Objectives For multiplicative error model, the parameters estimated by weighted least squares (WLS) are nonlinear functions of observations, and the weights of observations are nonlinear functions of the estimated parameters. The existing parameter estimation methods of multiplicative error model can theoretically achieve second-order unbiased, but the precision of uncertainty can only achieve first-order unbiased. Therefore, a new method is used to improve the accuracy of uncertainty.
Methods The effect of nonlinear iterative processes on WLS parameters is considered, and the relationship between the estimated parameters and the observations in iterative WLS process is regarded as a nonlinear nested function. The derivative-free Sterling interpolation method with symmetric sampling is used to calculate the expectations of estimated parameters and the standard deviation.
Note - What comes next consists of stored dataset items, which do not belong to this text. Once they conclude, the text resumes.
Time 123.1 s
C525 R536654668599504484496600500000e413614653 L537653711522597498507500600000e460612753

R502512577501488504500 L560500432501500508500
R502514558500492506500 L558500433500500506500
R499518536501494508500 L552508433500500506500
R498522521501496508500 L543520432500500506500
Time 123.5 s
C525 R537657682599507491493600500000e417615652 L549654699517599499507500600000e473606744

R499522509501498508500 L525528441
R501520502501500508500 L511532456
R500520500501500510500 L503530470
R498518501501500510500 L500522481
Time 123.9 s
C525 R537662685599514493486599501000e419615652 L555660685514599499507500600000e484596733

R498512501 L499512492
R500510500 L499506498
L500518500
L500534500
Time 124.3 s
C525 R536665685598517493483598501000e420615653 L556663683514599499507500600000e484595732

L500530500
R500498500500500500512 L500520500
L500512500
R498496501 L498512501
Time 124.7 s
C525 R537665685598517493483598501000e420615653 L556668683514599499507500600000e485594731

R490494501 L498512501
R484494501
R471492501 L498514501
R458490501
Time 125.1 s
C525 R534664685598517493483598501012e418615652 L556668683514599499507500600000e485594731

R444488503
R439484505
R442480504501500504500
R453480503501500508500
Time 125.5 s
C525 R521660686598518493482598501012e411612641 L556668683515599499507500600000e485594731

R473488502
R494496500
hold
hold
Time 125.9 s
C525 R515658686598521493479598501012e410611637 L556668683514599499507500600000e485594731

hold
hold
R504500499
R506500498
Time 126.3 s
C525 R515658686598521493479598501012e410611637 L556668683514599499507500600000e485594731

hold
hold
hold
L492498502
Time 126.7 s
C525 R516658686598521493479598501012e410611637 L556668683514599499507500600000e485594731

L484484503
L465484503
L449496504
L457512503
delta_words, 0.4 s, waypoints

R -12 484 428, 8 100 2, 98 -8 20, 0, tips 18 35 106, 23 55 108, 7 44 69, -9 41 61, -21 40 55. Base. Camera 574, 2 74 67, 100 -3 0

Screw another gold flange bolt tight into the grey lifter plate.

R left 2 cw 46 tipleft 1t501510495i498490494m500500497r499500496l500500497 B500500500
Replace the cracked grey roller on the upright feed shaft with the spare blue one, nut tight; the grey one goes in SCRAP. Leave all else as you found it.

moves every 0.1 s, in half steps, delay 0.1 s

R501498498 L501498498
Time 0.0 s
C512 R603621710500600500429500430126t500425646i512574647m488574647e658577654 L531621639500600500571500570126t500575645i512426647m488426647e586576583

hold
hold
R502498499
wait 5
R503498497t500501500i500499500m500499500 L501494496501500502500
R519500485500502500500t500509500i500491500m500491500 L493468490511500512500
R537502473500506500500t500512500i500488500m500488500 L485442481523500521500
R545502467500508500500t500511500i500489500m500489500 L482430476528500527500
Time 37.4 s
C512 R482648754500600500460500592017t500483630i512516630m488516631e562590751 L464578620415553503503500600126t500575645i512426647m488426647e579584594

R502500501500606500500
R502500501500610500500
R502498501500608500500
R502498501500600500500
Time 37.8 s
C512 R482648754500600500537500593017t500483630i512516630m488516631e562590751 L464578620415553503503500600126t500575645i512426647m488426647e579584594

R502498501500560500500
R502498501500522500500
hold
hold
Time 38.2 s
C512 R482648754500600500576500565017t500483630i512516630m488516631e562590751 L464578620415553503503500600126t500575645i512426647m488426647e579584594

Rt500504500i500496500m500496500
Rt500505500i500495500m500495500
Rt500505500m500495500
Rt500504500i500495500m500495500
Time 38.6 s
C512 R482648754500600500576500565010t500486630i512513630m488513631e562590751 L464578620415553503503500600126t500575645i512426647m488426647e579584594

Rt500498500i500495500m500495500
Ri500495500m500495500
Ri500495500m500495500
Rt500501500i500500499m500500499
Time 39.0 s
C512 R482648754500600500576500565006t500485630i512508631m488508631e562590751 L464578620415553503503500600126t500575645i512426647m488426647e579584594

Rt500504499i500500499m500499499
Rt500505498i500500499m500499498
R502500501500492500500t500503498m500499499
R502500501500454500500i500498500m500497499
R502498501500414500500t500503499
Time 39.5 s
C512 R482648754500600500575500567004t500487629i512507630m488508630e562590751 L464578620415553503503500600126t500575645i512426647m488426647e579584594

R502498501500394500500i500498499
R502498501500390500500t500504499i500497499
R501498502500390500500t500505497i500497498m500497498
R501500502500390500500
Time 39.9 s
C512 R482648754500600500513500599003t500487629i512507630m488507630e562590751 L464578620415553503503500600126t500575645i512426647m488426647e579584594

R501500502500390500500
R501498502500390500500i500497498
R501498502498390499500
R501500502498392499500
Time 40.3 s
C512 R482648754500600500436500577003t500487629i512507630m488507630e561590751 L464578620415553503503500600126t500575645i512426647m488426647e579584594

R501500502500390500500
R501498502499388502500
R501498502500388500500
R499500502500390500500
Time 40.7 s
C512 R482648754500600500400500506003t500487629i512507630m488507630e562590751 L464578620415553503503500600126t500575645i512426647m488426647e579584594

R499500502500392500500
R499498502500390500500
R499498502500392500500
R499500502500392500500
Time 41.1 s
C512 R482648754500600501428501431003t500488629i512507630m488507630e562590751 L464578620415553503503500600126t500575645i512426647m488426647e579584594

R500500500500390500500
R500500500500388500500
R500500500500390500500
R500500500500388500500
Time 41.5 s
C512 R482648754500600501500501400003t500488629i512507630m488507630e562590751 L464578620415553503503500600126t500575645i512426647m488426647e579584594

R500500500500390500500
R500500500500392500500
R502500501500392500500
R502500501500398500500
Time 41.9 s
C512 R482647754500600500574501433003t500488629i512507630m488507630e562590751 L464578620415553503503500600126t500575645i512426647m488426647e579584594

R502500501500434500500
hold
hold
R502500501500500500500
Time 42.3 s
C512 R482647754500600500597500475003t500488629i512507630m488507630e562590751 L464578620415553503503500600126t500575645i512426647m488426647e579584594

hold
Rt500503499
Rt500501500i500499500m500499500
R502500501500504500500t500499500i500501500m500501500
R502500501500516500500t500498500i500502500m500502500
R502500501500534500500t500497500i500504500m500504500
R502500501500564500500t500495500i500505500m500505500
Results From the analysis of two synthetic experiments, the following results are obtained: (1) Considering the impact of the randomness of each iteration on the parameter estimation, the proposed Sterling interpolation method can get better estimated parameters than the existing methods. (2) When the nonlinearity of model is high, the effectiveness of the Sterling interpolation method is more significant. (3) The uncertainty estimation method in this paper can achieve second-order precision.
Conclusions The feasibility and effectiveness of the Sterling interpolation method for parameter estimation and precision estimation of multiplicative error model are verified.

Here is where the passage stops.